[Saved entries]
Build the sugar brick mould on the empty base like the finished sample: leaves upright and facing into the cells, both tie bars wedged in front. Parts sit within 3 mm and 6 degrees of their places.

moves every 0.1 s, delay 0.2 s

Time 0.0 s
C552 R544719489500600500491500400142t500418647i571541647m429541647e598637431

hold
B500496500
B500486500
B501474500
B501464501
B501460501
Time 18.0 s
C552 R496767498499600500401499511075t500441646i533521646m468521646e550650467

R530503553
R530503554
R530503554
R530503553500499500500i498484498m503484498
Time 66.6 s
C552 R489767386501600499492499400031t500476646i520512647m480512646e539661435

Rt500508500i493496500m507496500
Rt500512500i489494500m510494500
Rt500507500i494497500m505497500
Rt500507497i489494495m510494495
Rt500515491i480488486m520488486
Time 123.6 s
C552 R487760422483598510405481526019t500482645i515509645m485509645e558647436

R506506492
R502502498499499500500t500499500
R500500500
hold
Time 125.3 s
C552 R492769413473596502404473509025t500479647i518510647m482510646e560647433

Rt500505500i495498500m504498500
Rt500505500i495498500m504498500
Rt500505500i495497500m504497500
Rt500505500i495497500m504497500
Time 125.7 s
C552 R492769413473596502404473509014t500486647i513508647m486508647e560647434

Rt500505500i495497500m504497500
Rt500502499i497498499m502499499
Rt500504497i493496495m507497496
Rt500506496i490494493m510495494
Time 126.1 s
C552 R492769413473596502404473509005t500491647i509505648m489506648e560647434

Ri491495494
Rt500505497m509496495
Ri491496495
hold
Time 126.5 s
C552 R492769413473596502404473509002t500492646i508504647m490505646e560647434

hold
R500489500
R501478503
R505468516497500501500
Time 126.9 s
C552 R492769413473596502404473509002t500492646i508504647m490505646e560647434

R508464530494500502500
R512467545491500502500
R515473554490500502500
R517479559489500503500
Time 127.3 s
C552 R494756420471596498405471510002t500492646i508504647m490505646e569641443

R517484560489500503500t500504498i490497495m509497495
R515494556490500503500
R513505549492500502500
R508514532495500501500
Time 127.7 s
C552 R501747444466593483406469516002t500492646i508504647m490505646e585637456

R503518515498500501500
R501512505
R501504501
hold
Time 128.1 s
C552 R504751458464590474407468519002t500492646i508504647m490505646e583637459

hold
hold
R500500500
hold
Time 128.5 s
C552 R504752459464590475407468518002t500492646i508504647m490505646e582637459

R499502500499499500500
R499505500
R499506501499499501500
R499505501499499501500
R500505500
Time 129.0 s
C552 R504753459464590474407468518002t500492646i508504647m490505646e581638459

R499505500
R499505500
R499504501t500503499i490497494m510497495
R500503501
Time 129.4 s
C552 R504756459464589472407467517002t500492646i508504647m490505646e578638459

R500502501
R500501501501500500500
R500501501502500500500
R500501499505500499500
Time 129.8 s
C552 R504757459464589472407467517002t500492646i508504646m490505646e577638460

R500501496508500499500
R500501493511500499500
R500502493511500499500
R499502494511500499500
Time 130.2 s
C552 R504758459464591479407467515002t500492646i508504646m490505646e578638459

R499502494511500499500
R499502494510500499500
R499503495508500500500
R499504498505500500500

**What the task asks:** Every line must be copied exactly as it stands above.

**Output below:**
Build the sugar brick mould on the empty base like the finished sample: leaves upright and facing into the cells, both tie bars wedged in front. Parts sit within 3 mm and 6 degrees of their places.

moves every 0.1 s, delay 0.2 s

Time 0.0 s
C552 R544719489500600500491500400142t500418647i571541647m429541647e598637431

hold
B500496500
B500486500
B501474500
B501464501
B501460501
Time 18.0 s
C552 R496767498499600500401499511075t500441646i533521646m468521646e550650467

R530503553
R530503554
R530503554
R530503553500499500500i498484498m503484498
Time 66.6 s
C552 R489767386501600499492499400031t500476646i520512647m480512646e539661435

Rt500508500i493496500m507496500
Rt500512500i489494500m510494500
Rt500507500i494497500m505497500
Rt500507497i489494495m510494495
Rt500515491i480488486m520488486
Time 123.6 s
C552 R487760422483598510405481526019t500482645i515509645m485509645e558647436

R506506492
R502502498499499500500t500499500
R500500500
hold
Time 125.3 s
C552 R492769413473596502404473509025t500479647i518510647m482510646e560647433

Rt500505500i495498500m504498500
Rt500505500i495498500m504498500
Rt500505500i495497500m504497500
Rt500505500i495497500m504497500
Time 125.7 s
C552 R492769413473596502404473509014t500486647i513508647m486508647e560647434

Rt500505500i495497500m504497500
Rt500502499i497498499m502499499
Rt500504497i493496495m507497496
Rt500506496i490494493m510495494
Time 126.1 s
C552 R492769413473596502404473509005t500491647i509505648m489506648e560647434

Ri491495494
Rt500505497m509496495
Ri491496495
hold
Time 126.5 s
C552 R492769413473596502404473509002t500492646i508504647m490505646e560647434

hold
R500489500
R501478503
R505468516497500501500
Time 126.9 s
C552 R492769413473596502404473509002t500492646i508504647m490505646e560647434

R508464530494500502500
R512467545491500502500
R515473554490500502500
R517479559489500503500
Time 127.3 s
C552 R494756420471596498405471510002t500492646i508504647m490505646e569641443

R517484560489500503500t500504498i490497495m509497495
R515494556490500503500
R513505549492500502500
R508514532495500501500
Time 127.7 s
C552 R501747444466593483406469516002t500492646i508504647m490505646e585637456

R503518515498500501500
R501512505
R501504501
hold
Time 128.1 s
C552 R504751458464590474407468519002t500492646i508504647m490505646e583637459

hold
hold
R500500500
hold
Time 128.5 s
C552 R504752459464590475407468518002t500492646i508504647m490505646e582637459

R499502500499499500500
R499505500
R499506501499499501500
R499505501499499501500
R500505500
Time 129.0 s
C552 R504753459464590474407468518002t500492646i508504647m490505646e581638459

R499505500
R499505500
R499504501t500503499i490497494m510497495
R500503501
Time 129.4 s
C552 R504756459464589472407467517002t500492646i508504647m490505646e578638459

R500502501
R500501501501500500500
R500501501502500500500
R500501499505500499500
Time 129.8 s
C552 R504757459464589472407467517002t500492646i508504646m490505646e577638460

R500501496508500499500
R500501493511500499500
R500502493511500499500
R499502494511500499500
Time 130.2 s
C552 R504758459464591479407467515002t500492646i508504646m490505646e578638459

R499502494511500499500
R499502494510500499500
R499503495508500500500
R499504498505500500500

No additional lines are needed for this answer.